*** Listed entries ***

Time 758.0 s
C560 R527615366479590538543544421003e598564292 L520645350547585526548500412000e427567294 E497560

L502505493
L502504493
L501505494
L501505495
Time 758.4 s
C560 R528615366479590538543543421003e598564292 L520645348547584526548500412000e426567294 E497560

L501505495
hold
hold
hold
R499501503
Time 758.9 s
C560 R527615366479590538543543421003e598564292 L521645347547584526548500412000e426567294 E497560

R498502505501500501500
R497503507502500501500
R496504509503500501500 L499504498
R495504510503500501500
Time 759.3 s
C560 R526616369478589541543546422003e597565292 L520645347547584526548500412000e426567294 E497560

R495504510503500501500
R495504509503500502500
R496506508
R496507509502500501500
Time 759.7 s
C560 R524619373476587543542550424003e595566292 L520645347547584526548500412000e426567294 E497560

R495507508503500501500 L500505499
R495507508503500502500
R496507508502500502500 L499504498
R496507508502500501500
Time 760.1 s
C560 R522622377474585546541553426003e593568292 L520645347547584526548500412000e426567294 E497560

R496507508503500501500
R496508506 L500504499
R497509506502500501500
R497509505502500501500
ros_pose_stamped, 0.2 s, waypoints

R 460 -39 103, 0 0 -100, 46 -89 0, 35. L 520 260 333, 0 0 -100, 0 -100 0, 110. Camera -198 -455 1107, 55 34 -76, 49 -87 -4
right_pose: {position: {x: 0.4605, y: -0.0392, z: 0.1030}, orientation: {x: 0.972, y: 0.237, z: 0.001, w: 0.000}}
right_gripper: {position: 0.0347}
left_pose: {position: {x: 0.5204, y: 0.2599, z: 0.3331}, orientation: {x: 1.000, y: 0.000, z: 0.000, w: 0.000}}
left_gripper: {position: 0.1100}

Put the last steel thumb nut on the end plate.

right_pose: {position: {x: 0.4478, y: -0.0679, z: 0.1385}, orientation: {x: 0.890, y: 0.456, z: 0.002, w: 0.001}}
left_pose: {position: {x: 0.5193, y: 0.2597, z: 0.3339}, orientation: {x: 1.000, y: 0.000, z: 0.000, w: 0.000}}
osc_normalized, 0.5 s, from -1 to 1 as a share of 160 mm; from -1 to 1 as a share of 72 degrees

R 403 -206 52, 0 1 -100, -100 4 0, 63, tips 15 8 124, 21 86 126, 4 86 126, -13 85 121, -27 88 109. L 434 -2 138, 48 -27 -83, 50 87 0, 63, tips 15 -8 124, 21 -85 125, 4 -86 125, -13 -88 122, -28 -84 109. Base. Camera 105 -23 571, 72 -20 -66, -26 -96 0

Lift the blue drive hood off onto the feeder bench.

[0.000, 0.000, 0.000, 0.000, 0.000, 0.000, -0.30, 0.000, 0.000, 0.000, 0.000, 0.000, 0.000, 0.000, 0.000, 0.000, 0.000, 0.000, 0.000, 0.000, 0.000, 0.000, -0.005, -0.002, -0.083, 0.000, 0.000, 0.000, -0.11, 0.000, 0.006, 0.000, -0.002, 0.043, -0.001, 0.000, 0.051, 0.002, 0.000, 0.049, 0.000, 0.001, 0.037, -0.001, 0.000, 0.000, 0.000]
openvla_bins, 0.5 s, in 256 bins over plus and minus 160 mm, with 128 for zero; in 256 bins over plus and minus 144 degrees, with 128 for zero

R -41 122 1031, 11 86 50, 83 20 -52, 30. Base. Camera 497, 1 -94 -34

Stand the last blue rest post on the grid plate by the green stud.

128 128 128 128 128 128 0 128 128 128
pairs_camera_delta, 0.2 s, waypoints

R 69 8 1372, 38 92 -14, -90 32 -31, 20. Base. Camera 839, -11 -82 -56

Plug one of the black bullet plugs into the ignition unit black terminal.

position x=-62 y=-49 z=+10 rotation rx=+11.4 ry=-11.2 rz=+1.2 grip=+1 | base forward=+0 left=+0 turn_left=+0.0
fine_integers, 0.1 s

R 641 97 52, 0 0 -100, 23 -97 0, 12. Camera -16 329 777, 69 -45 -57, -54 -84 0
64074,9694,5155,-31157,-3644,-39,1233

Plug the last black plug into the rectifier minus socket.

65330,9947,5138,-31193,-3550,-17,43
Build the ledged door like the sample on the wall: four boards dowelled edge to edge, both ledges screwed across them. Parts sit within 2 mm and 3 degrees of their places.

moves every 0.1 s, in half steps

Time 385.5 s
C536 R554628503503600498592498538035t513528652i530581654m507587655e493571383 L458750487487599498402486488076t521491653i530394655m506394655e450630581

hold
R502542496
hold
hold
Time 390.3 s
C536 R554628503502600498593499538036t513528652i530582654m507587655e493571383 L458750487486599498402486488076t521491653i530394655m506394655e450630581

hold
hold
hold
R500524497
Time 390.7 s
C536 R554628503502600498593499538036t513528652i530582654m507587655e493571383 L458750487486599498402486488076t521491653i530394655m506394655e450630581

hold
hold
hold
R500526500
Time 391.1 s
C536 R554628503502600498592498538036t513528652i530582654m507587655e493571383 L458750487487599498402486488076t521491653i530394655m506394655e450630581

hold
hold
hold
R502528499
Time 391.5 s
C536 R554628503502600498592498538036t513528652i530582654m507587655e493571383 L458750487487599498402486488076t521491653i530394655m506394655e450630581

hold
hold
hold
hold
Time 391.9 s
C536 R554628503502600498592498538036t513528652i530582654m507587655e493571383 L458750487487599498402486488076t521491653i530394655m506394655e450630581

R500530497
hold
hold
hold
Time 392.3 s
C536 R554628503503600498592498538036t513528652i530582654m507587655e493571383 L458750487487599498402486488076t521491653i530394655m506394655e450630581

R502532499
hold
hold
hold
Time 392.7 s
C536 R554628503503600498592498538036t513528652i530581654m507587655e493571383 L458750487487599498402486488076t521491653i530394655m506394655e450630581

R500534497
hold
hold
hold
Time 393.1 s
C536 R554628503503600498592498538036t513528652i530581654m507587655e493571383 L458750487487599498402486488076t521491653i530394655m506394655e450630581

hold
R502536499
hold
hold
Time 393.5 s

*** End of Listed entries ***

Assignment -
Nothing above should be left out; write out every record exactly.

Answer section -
Time 758.0 s
C560 R527615366479590538543544421003e598564292 L520645350547585526548500412000e427567294 E497560

L502505493
L502504493
L501505494
L501505495
Time 758.4 s
C560 R528615366479590538543543421003e598564292 L520645348547584526548500412000e426567294 E497560

L501505495
hold
hold
hold
R499501503
Time 758.9 s
C560 R527615366479590538543543421003e598564292 L521645347547584526548500412000e426567294 E497560

R498502505501500501500
R497503507502500501500
R496504509503500501500 L499504498
R495504510503500501500
Time 759.3 s
C560 R526616369478589541543546422003e597565292 L520645347547584526548500412000e426567294 E497560

R495504510503500501500
R495504509503500502500
R496506508
R496507509502500501500
Time 759.7 s
C560 R524619373476587543542550424003e595566292 L520645347547584526548500412000e426567294 E497560

R495507508503500501500 L500505499
R495507508503500502500
R496507508502500502500 L499504498
R496507508502500501500
Time 760.1 s
C560 R522622377474585546541553426003e593568292 L520645347547584526548500412000e426567294 E497560

R496507508503500501500
R496508506 L500504499
R497509506502500501500
R497509505502500501500
ros_pose_stamped, 0.2 s, waypoints

R 460 -39 103, 0 0 -100, 46 -89 0, 35. L 520 260 333, 0 0 -100, 0 -100 0, 110. Camera -198 -455 1107, 55 34 -76, 49 -87 -4
right_pose: {position: {x: 0.4605, y: -0.0392, z: 0.1030}, orientation: {x: 0.972, y: 0.237, z: 0.001, w: 0.000}}
right_gripper: {position: 0.0347}
left_pose: {position: {x: 0.5204, y: 0.2599, z: 0.3331}, orientation: {x: 1.000, y: 0.000, z: 0.000, w: 0.000}}
left_gripper: {position: 0.1100}

Put the last steel thumb nut on the end plate.

right_pose: {position: {x: 0.4478, y: -0.0679, z: 0.1385}, orientation: {x: 0.890, y: 0.456, z: 0.002, w: 0.001}}
left_pose: {position: {x: 0.5193, y: 0.2597, z: 0.3339}, orientation: {x: 1.000, y: 0.000, z: 0.000, w: 0.000}}
osc_normalized, 0.5 s, from -1 to 1 as a share of 160 mm; from -1 to 1 as a share of 72 degrees

R 403 -206 52, 0 1 -100, -100 4 0, 63, tips 15 8 124, 21 86 126, 4 86 126, -13 85 121, -27 88 109. L 434 -2 138, 48 -27 -83, 50 87 0, 63, tips 15 -8 124, 21 -85 125, 4 -86 125, -13 -88 122, -28 -84 109. Base. Camera 105 -23 571, 72 -20 -66, -26 -96 0

Lift the blue drive hood off onto the feeder bench.

[0.000, 0.000, 0.000, 0.000, 0.000, 0.000, -0.30, 0.000, 0.000, 0.000, 0.000, 0.000, 0.000, 0.000, 0.000, 0.000, 0.000, 0.000, 0.000, 0.000, 0.000, 0.000, -0.005, -0.002, -0.083, 0.000, 0.000, 0.000, -0.11, 0.000, 0.006, 0.000, -0.002, 0.043, -0.001, 0.000, 0.051, 0.002, 0.000, 0.049, 0.000, 0.001, 0.037, -0.001, 0.000, 0.000, 0.000]
openvla_bins, 0.5 s, in 256 bins over plus and minus 160 mm, with 128 for zero; in 256 bins over plus and minus 144 degrees, with 128 for zero

R -41 122 1031, 11 86 50, 83 20 -52, 30. Base. Camera 497, 1 -94 -34

Stand the last blue rest post on the grid plate by the green stud.

128 128 128 128 128 128 0 128 128 128
pairs_camera_delta, 0.2 s, waypoints

R 69 8 1372, 38 92 -14, -90 32 -31, 20. Base. Camera 839, -11 -82 -56

Plug one of the black bullet plugs into the ignition unit black terminal.

position x=-62 y=-49 z=+10 rotation rx=+11.4 ry=-11.2 rz=+1.2 grip=+1 | base forward=+0 left=+0 turn_left=+0.0
fine_integers, 0.1 s

R 641 97 52, 0 0 -100, 23 -97 0, 12. Camera -16 329 777, 69 -45 -57, -54 -84 0
64074,9694,5155,-31157,-3644,-39,1233

Plug the last black plug into the rectifier minus socket.

65330,9947,5138,-31193,-3550,-17,43
Build the ledged door like the sample on the wall: four boards dowelled edge to edge, both ledges screwed across them. Parts sit within 2 mm and 3 degrees of their places.

moves every 0.1 s, in half steps

Time 385.5 s
C536 R554628503503600498592498538035t513528652i530581654m507587655e493571383 L458750487487599498402486488076t521491653i530394655m506394655e450630581

hold
R502542496
hold
hold
Time 390.3 s
C536 R554628503502600498593499538036t513528652i530582654m507587655e493571383 L458750487486599498402486488076t521491653i530394655m506394655e450630581

hold
hold
hold
R500524497
Time 390.7 s
C536 R554628503502600498593499538036t513528652i530582654m507587655e493571383 L458750487486599498402486488076t521491653i530394655m506394655e450630581

hold
hold
hold
R500526500
Time 391.1 s
C536 R554628503502600498592498538036t513528652i530582654m507587655e493571383 L458750487487599498402486488076t521491653i530394655m506394655e450630581

hold
hold
hold
R502528499
Time 391.5 s
C536 R554628503502600498592498538036t513528652i530582654m507587655e493571383 L458750487487599498402486488076t521491653i530394655m506394655e450630581

hold
hold
hold
hold
Time 391.9 s
C536 R554628503502600498592498538036t513528652i530582654m507587655e493571383 L458750487487599498402486488076t521491653i530394655m506394655e450630581

R500530497
hold
hold
hold
Time 392.3 s
C536 R554628503503600498592498538036t513528652i530582654m507587655e493571383 L458750487487599498402486488076t521491653i530394655m506394655e450630581

R502532499
hold
hold
hold
Time 392.7 s
C536 R554628503503600498592498538036t513528652i530581654m507587655e493571383 L458750487487599498402486488076t521491653i530394655m506394655e450630581

R500534497
hold
hold
hold
Time 393.1 s
C536 R554628503503600498592498538036t513528652i530581654m507587655e493571383 L458750487487599498402486488076t521491653i530394655m506394655e450630581

hold
R502536499
hold
hold
Time 393.5 s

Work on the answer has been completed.